The no-padding placement (it is the easiest to use when you want a
specific scheme).
The padding-for-speed placement.
Since it may be very useful in networking, to have a very specific
layout, many popular compilers have a #pragma pack(1) or another way to
specify that structures have no padding.
There would be several big problems if the C++ comittee adpots this
proposal:
1) It would be necessary to convince the WG14 (C comittee) to do the
same modification to the C standard.
Otherwise this incompatibility would be a big problem when porting C++
code to C, or, simply, for C++ to C compilers.
2) It would introduce an incompatibility between C++ and *all* existing
C and C++ compilers.
Thus, for example, a C++0x compiler would not be able to have a
portable C++ to C compiler.
While, nowadays, it is possible to write a C++ to C compiler which
works with any C89 compiler.
wade@stoner.com wrote:
An ability to interface with other languages at a higher level.
It is the exact opposite.
Such binary interface specification is not the matter of the C++
standard.
layout specification are a good thing, but they depend on the
platform...
And often, when a compiler vendor wants to port his C++ compiler to
that platform, he wants to respect as far as possible, the layout
specifications of the platform.
That is *exactly why* the C++ comittee must not specify it...

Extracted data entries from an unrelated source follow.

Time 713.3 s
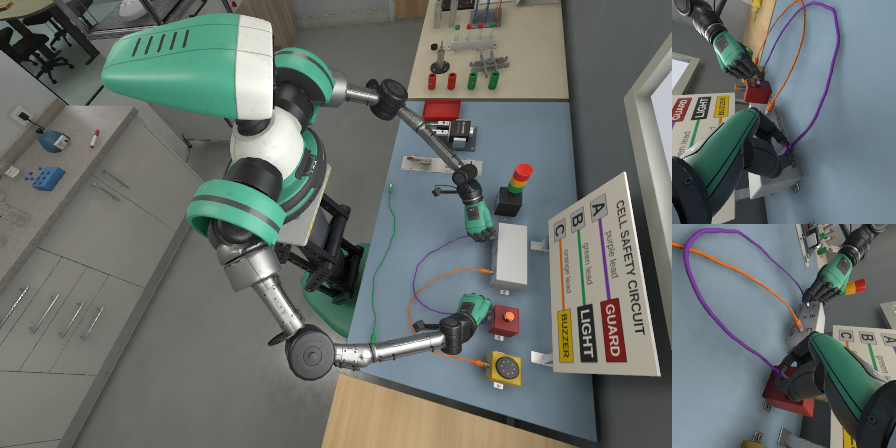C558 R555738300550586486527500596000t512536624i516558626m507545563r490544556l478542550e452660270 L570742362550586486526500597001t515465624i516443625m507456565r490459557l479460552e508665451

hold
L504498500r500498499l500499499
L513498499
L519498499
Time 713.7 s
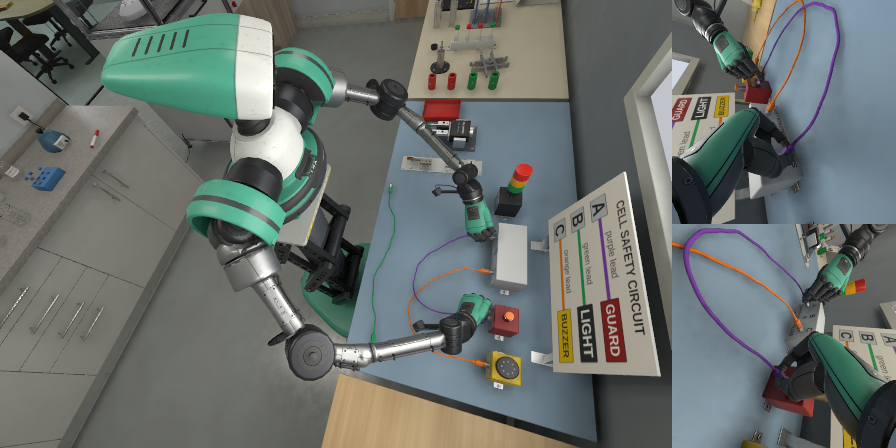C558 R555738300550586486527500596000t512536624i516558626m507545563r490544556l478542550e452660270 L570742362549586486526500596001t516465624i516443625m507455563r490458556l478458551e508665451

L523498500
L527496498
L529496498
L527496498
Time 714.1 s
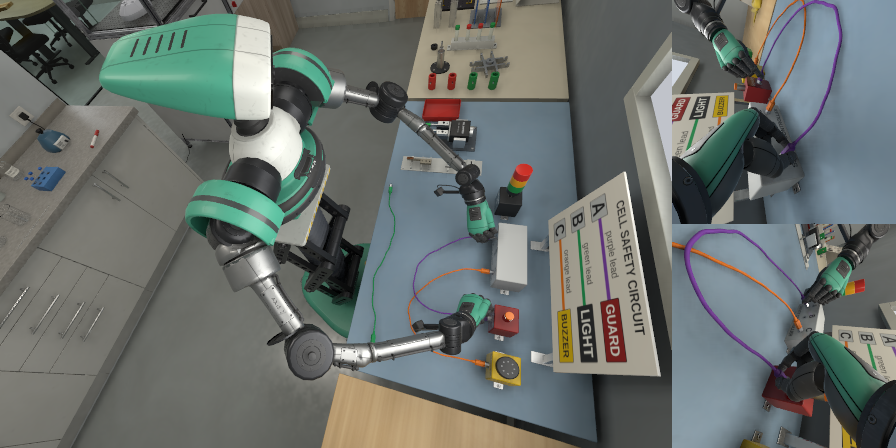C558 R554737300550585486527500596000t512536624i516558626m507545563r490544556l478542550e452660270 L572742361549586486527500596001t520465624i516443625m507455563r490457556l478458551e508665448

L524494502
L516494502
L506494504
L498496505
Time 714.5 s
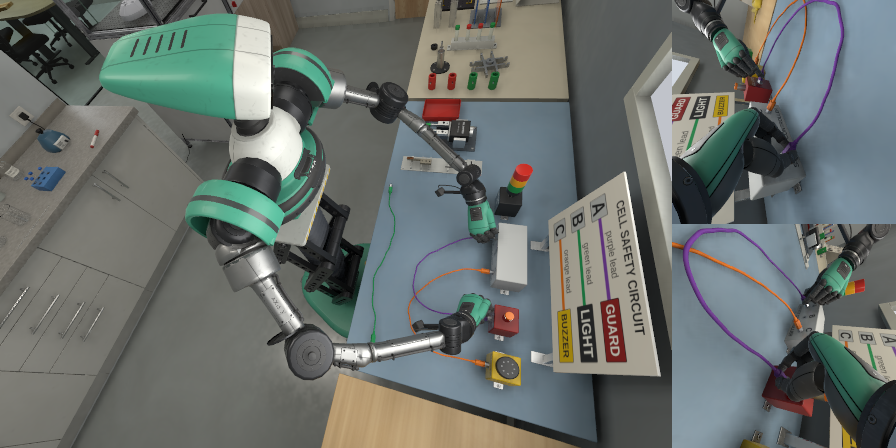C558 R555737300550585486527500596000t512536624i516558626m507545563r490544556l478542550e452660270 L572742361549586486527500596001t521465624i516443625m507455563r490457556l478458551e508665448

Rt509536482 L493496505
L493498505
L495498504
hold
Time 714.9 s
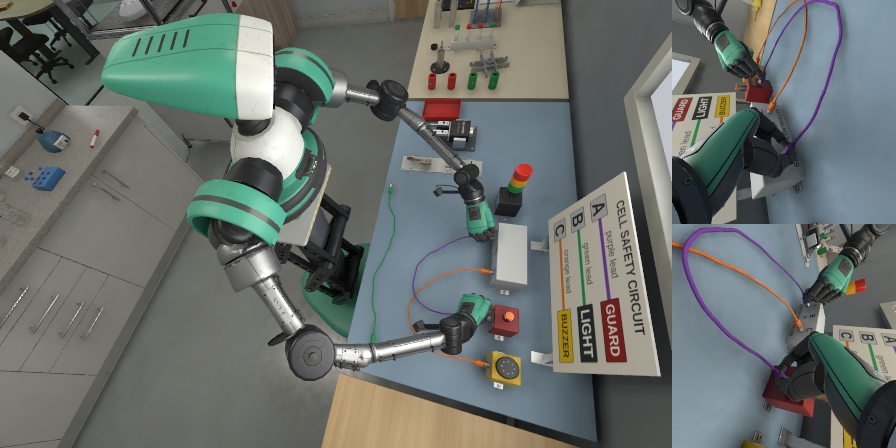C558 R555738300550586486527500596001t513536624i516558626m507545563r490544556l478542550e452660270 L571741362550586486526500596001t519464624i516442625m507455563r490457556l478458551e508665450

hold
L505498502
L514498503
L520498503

Otherwise, it would forbid some implementations to respect the layout
of structures of some weird platform.
The base idea of C (and in some measure, C++) is that it abstracts all
differences & details of platforms.
That's why, C and C++ are extremely portable languages, at the cost of
"unspecified things".
Alternatively, the C++ comittee could specify the memory layout of
everything on *all existing platforms*.
But that would be stupid, because there are a huge (and growing) number
of platforms, and I don't see why every platform would accept that the
comittee impose them a memory layout that they don't like... Because
for example, they have currently another memory layout that they like.
Nothing says that C++ implementations are not allowed to specify the
memory layout of structures.
And many, many C++ implementations do specify such layouts.

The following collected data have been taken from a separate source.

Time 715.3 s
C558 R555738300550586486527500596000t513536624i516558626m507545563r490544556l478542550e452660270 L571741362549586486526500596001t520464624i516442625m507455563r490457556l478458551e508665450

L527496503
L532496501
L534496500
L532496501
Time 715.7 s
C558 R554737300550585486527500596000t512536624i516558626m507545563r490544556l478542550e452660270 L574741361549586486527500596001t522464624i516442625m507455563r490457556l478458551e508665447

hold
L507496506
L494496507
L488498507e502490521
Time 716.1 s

Of course, if you want to write a very portable application (and it is
not always a concern), you can't use all platform-specific things.
wade@stoner.com wrote:
Its not the case that all-the-world is C++ (or even C++ with one little
island of C). When you want to interface to another language, you need
to have some way of describing your data layouts, or accepting the
other guy's data layout. Unfortunately, the most complex layout the
standard gives us is for array of small integers called unsigned char
(once you look up CHAR_BIT, and then make assumptions about bit-order
and byte order). In practice we tend to make additional assumptions
(it is a pretty good bet that the four-byte C++ float on your platform
is pretty much the same as the four-byte Fortran REAL on the same
platform, ...).
I currently use implementations which pack POD elements tightly, and
have found that to be a useful feature to exploit. I'm not yet
convinced that the feature is so useful that it should be standardized.
However, it does seem to be existing practice.
It IS often standardized.
http://www.google.com/search?hl=en&lr=&q=C+ABI+%22system+V%22&btnG=Search
And you can assume things on the memory layout, on EACH specific
platform.
But the point is that there are many platforms.
And on each platform, there is, a more or less standard, at least a
reference specification of the binary layout.
This reference specification depends on the platform.
There are platforms where you can assume that there is no padding
between chars... But there are perhaps platforms where you can assume
that there is padding between chars... And if there was no padding, the
compiler would not be "compliant" with the ABI of this platform.
However, the idea is that C++ programmers don't need to know all ABI...
Because C++ is a high-level language.
They only need to know the C++ standard, and can, more or less, assume
that all languages, on a specific platform, interact gracefully.
C++ implementers have to papers to read:
The C++ standard.
And the reference ABI of the target platform.
Languages interactions are platform-specific, and thus, is a matter of
compiler implementers/platform-specific comittees.
wade@stoner.com wrote:
2) Those literal integers are a maintenance issue. Use an enum
instead, and you've got a different set of maintenance issues.
But your code has terrible maintenance issues....
inverting z and y would completely change the structure...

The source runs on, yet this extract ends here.